Page 124 of The One
I’d never thought that, if he had, he saw right through my purpose, which was convincing myself I was happy with my life.
“Why didn’t you ever reach out?” I asked.
“When I left your house the day of the funeral, I called you and sent you texts for about a week straight. Your phone was eventually disconnected. I assumed you had gotten a new number, and I tried to get it from your friends, but no one had it. When your social media profiles were deactivated, I thought you just didn’t want to be found. You went completely off the grid. And then about six months later, you appeared on Instagram under a different account.”
“All of that is true.” I nodded. “But you still haven’t answered my question.”
He smiled. “You’re asking why I gave up …”
“Did you?”
“Giving up would mean I’d moved on. I haven’t done that, Lainey. I’ve thought about you every day for the last fifteen years. But if you’re asking why I never reached out, that’s because I didn’t think you were ready to hear my side. I was thinking of you. Not me.” He looked at me through his long, thick lashes. “Since Penelope jumped, nothing I’ve done was for me.”
The report he had given to the police. The conversation he’d had with my father, never pushing to air his side of what had happened. The talk he’d had with me on the floor of my bedroom. His lack of contacting me, even though he was watching, even though he was always there.
He’d been living in limbo until I found him asleep at the cemetery.
“The day I saw you at Pen’s grave,” I started, “I was supposed to fly in earlier that evening, but my flight was delayed. I didn’t get in until after ten, and I threw my stuff in my old room and went straight there.”
“And found me passed out.”
The memories prickled my skin, like tiny nails were tapping me. “All I could think about the entire flight was that I was going to get there past midnight. That I was potentially going to miss the anniversary and disappoint Pen. I wanted to talk to her. I miss her so much.”
His gaze intensified. “Disappoint her? Lainey, come on …”
“She doesn’t ask anything of me anymore. She doesn’t need me. You would think, after all these years, I’d have adjusted to that. I haven’t. So, at the very least, I can show up on the day of and not the day after.”
I pulled his jacket closer, the scent getting stronger from the movement. I wish my nose didn’t trigger thoughts. I wish scents didn’t stir up emotions. But every time I’d gotten a whiff that had similar notes of Rhett’s cologne, I would freeze, instantly looking for him. He was never there, of course. But the fact that I didn’t have to scan the space around me, that he was right here in front of me, made the air leave my lungs. I took several deep breaths.
“I couldn’t believe you were at her grave. I never, not in a million years, expected that. And I didn’t exactly give you the warmest welcome.”
“It’s okay. I deserved it.” He dragged his hand down the side of his beard. “I go to see her often.”
“You do?”
“I tell her things about me. I talk to her about you and what I’ve seen on your Instagram. I apologize to her.”

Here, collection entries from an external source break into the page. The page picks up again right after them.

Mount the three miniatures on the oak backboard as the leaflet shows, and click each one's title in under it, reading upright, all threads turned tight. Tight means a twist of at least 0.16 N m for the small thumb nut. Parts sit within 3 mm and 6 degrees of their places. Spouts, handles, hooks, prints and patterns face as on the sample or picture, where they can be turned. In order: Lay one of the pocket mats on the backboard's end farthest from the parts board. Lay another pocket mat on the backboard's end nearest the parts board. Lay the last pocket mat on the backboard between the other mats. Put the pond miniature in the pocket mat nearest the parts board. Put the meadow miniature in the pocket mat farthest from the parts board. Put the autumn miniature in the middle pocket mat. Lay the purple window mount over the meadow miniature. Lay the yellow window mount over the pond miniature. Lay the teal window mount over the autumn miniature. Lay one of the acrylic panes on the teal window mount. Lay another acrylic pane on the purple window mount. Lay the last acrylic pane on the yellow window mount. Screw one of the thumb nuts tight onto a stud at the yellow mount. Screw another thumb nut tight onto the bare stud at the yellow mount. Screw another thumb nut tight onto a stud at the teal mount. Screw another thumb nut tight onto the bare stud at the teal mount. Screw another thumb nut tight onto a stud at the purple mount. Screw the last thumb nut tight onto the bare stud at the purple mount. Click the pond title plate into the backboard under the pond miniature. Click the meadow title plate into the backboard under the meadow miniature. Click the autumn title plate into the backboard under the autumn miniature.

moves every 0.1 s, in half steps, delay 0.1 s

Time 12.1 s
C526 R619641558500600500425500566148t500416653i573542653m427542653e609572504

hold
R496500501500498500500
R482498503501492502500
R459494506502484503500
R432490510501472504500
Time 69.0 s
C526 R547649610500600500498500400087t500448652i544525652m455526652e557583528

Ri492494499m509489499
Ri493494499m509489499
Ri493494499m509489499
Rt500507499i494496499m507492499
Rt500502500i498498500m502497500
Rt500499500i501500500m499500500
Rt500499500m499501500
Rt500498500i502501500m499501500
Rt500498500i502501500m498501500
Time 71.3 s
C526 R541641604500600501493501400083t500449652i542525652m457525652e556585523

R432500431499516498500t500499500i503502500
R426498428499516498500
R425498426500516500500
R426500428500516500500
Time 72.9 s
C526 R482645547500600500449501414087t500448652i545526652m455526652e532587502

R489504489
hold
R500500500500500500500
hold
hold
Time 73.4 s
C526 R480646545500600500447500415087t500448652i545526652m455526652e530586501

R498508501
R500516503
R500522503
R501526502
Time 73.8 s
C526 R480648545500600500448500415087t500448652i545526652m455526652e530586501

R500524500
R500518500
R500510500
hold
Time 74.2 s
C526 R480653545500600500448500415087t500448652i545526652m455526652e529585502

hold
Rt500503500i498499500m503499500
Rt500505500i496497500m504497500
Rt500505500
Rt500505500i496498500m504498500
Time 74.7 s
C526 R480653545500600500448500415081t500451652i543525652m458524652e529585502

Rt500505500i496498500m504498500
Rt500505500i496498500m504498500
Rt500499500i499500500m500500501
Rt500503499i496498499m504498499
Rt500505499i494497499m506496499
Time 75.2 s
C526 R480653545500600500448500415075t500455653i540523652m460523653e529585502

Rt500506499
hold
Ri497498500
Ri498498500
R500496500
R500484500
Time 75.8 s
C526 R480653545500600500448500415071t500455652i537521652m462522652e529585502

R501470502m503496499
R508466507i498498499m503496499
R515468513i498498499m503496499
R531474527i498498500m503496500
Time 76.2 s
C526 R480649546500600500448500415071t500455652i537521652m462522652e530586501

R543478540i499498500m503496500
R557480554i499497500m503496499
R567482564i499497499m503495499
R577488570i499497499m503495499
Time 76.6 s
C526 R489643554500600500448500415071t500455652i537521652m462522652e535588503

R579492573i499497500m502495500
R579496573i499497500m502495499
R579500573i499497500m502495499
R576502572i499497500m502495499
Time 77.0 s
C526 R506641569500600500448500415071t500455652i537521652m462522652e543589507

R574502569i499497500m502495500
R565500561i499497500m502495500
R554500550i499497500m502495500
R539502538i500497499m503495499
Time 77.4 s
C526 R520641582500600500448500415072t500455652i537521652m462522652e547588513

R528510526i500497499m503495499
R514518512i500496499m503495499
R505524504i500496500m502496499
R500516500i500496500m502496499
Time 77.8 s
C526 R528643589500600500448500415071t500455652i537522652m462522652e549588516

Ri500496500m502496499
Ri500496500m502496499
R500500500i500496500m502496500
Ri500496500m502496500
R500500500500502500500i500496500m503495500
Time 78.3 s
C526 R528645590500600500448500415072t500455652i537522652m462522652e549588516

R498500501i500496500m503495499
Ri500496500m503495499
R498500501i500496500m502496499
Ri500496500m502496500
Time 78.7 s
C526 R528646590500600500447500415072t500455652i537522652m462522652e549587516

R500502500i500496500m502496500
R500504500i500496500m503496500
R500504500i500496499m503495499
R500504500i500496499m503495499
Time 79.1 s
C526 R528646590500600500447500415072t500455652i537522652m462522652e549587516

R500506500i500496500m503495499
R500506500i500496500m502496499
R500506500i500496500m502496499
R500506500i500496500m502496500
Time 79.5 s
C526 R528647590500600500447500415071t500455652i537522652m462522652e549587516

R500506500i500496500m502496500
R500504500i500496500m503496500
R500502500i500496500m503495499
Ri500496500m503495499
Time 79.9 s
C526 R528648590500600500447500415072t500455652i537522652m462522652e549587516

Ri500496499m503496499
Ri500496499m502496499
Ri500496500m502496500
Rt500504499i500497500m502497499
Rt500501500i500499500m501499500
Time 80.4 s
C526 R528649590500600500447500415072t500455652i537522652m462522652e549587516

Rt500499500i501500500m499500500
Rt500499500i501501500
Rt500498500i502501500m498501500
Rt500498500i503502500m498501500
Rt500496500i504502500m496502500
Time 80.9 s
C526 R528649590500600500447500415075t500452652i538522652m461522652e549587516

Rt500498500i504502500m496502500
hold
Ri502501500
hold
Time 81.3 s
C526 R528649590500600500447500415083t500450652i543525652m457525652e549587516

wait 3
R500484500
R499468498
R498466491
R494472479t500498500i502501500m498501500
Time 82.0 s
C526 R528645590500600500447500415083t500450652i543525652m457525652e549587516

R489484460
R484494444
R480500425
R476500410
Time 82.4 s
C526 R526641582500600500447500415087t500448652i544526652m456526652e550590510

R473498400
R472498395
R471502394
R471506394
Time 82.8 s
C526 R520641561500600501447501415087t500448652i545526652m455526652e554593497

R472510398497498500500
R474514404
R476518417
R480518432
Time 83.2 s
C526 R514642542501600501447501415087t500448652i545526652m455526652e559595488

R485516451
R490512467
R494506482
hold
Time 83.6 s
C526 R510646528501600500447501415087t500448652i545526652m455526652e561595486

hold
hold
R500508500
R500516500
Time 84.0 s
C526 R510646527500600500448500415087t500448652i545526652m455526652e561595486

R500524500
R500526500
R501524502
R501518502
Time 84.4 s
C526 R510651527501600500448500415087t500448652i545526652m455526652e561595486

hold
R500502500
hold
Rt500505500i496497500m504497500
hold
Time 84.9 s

Tears were threatening to build in my eyes, especially as his last admission hit me. “Apologize for what, Rhett?”
“For not giving her what she needed. I should have been more understanding and not so fucking angry with her. I should have been patient. She wasn’t sober, she wasn’t thinking clearly.” He rubbed the tattoo on his thumb. “I know that as an adult. I didn’t know that as an eighteen-year-old kid.”
“You’ve put so much into this, haven’t you?”
He pointed the lion at me. “It started with this. I needed the reminder to find the courage. It would have been easy to let the darkness consume me. And I’ll be honest—it does at times. The week around the anniversary isn’t a pretty sight. I do everything in my power to bury myself, and I let the thoughts win. But after that week, I get pulled out, and I try my damnedest to stay on a good path.” He chuckled. “My family and friends will tell you I’m a raging asshole ninety-nine percent of the time.” He ended the laugh with a small grin. “They’ve learned to love me for it.”
I could understand why.
He was irresistible. Even more so now than before.
“God …” I glanced up at the sky, at the clouds, at the sun that was peeking between them. “This is …”
“More than you bargained for.”
I held the air in my lungs, my chin slowly dropping, and I nodded. “I think I need a giant glass of vodka, and the quietness of my apartment, and a minute to let my thoughts win.”
“I get that.”
I took a few moments before I said, “Thank you for coming here. I don’t know if I ever would have asked you for your side or if our second meet up would have looked any different, if I would have listened.”